Kurcze pieczone czy kurza stopa? Chyba lepiej trzymać język za zębami. To ostrzeżenie dla tych, którym zdarza się przekląć idąc ulicą czy stojąc na przystanku.
Ministerstwo Sprawiedliwości szykuje bowiem zmiany w kodeksie wykroczeń. I tak od przyszłego roku kara za nieprzyzwoite słowa w miejscu publicznym ma wynosić nawet 3 tysiące złotych.

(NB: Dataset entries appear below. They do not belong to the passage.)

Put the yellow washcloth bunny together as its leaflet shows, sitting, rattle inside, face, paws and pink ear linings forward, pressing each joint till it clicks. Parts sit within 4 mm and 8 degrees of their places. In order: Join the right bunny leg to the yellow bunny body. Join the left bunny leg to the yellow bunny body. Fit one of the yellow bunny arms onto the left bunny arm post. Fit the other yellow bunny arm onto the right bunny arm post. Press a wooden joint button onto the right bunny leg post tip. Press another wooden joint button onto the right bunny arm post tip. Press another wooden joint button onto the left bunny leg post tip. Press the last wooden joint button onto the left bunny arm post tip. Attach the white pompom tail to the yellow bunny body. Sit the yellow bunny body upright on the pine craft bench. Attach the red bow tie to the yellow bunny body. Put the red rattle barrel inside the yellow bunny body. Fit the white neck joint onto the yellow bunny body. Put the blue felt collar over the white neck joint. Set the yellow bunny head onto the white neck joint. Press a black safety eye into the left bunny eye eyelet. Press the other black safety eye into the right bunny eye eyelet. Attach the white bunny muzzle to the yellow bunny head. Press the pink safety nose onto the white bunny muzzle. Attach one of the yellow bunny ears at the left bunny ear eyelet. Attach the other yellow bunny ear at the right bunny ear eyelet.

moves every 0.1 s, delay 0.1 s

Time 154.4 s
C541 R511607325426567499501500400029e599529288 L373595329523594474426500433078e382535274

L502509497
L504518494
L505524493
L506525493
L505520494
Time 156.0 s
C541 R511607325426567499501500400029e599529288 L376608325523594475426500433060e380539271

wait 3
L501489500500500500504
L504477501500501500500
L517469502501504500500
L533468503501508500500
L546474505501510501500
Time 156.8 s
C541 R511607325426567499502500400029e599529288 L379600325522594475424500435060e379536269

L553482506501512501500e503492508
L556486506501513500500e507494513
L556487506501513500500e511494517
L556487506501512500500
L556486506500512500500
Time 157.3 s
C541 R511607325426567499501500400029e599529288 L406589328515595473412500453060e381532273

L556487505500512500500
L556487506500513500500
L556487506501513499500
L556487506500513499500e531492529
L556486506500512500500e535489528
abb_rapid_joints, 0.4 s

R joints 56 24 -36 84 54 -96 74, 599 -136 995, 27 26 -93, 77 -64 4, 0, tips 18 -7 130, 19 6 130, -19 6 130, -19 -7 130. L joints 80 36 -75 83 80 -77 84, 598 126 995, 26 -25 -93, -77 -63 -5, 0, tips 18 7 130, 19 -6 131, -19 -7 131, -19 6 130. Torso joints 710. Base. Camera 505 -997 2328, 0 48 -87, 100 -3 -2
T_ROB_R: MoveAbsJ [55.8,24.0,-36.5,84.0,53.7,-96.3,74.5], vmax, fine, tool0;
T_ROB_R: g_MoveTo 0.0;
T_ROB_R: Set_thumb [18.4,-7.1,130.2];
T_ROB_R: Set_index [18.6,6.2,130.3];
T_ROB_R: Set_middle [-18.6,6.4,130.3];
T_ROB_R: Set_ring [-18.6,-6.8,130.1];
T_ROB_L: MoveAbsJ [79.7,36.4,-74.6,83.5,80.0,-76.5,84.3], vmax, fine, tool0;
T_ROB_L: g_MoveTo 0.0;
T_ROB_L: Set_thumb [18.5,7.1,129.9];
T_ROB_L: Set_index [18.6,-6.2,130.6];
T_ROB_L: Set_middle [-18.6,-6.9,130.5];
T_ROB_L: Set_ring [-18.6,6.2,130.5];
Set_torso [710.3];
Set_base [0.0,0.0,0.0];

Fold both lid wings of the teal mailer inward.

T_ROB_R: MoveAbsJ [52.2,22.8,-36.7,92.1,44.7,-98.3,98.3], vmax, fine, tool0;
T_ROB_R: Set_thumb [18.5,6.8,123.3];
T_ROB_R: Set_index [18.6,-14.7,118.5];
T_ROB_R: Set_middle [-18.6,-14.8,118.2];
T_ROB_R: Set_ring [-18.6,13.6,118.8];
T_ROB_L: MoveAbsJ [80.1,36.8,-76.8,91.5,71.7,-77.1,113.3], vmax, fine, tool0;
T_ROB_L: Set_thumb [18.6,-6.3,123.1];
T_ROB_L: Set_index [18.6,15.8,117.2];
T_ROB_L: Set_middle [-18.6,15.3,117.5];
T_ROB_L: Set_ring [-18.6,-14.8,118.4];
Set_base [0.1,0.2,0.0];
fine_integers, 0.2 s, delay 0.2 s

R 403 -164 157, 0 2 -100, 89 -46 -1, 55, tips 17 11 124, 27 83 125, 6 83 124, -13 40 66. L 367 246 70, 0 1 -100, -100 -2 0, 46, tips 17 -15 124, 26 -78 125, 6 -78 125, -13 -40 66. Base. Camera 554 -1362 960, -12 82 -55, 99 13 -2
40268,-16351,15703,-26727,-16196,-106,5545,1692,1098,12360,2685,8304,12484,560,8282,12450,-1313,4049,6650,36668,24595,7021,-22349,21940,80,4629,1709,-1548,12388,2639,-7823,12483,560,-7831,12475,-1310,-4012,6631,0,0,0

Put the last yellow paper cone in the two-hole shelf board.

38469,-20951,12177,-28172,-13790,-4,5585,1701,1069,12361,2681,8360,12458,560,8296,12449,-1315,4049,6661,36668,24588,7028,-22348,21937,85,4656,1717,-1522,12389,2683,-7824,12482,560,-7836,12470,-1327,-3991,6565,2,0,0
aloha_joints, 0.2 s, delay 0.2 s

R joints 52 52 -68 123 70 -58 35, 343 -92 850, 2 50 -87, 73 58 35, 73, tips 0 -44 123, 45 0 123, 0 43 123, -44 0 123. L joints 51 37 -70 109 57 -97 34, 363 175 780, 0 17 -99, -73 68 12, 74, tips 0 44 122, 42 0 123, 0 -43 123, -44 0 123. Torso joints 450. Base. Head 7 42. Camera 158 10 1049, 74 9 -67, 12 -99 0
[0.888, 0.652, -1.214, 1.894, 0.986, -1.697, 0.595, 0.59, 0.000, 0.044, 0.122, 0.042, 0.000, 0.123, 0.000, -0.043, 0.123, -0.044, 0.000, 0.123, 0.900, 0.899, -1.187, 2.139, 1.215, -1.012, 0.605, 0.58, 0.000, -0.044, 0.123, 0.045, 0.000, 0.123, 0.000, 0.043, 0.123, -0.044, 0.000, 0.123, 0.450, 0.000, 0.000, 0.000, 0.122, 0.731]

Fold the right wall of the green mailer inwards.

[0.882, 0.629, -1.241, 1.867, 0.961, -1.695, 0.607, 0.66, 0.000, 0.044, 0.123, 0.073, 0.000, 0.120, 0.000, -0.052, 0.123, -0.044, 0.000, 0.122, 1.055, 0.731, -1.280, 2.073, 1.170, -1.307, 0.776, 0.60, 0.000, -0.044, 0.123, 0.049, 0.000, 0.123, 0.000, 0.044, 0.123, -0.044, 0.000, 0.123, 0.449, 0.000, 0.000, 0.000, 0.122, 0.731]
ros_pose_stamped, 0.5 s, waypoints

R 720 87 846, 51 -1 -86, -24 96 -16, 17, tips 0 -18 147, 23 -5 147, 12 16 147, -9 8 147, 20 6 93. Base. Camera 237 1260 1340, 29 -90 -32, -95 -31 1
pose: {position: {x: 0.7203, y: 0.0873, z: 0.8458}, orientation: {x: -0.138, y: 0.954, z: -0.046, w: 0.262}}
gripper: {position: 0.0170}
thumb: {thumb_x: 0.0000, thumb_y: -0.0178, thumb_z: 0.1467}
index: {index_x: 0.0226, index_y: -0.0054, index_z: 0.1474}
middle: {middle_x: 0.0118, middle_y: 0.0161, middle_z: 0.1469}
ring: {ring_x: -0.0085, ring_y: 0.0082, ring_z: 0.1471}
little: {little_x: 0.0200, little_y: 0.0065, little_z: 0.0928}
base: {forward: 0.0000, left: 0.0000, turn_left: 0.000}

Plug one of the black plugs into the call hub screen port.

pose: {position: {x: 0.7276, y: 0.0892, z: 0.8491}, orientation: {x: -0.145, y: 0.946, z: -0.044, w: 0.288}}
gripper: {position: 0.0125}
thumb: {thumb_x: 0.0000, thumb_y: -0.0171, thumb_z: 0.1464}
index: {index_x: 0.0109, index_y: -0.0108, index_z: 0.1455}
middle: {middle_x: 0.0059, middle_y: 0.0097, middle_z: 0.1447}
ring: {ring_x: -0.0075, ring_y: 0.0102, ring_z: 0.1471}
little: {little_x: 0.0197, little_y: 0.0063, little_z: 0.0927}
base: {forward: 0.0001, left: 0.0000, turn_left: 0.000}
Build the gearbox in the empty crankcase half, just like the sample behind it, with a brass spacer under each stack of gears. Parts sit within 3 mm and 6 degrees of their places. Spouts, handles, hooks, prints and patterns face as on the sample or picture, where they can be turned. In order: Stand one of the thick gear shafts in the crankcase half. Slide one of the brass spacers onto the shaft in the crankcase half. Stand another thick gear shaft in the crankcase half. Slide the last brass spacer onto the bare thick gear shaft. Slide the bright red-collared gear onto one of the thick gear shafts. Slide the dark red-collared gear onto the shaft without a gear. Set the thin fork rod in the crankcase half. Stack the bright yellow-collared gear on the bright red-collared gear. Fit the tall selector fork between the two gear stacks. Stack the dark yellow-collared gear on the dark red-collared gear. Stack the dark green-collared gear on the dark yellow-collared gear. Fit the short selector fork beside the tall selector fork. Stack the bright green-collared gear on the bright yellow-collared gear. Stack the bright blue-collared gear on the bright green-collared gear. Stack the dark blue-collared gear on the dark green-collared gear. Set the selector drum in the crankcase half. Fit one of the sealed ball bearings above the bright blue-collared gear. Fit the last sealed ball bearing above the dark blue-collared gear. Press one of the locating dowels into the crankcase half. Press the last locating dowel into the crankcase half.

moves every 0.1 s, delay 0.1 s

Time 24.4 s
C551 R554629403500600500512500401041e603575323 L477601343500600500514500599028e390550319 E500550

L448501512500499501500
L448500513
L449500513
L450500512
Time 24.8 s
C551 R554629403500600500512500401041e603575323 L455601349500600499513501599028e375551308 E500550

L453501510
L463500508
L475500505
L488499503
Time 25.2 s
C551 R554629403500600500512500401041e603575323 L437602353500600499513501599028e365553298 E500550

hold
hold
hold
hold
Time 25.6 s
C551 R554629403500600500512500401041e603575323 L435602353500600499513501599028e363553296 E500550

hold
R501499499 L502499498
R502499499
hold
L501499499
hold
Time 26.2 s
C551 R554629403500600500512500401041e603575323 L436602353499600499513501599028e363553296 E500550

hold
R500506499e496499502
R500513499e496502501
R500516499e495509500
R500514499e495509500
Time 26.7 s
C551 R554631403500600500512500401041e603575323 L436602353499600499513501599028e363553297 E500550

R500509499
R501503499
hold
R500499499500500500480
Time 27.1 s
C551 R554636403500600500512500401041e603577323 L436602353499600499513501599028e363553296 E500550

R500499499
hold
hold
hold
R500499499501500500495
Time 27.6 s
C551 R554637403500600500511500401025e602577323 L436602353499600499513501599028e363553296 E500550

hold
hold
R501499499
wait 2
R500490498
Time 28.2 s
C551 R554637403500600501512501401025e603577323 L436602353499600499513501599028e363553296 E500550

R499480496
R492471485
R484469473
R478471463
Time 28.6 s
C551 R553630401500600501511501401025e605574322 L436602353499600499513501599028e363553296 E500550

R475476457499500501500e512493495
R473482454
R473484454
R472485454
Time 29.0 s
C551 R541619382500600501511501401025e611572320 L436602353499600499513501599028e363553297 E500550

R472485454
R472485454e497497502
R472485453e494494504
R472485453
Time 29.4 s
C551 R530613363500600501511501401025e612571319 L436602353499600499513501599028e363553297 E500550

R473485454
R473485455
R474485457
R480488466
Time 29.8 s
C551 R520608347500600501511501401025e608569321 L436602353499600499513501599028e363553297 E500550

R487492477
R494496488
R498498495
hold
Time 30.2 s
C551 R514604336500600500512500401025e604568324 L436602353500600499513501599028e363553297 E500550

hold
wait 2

Sam projekt budzi jednak wątpliwości specjalistów, ponieważ nie określono w nim konkretnie, jakie słowo jest tym nieprzyzwoitym, a jakie nie. Dlatego też przewiduje się, że coraz więcej osób nie będzie chciało przyjmować mandatów. A to oznacza więcej pracy dla sądów, które będą musiały stwierdzić, czy osoba została słusznie ukarana grzywną.
Dodajmy, że zmiany w kodeksie wykroczeń dotyczą nie tylko naszego słownictwa. Większą karę zapłacimy za deptanie trawników nieprzeznaczonych do rekreacji, czy śmiecenie na ulicach.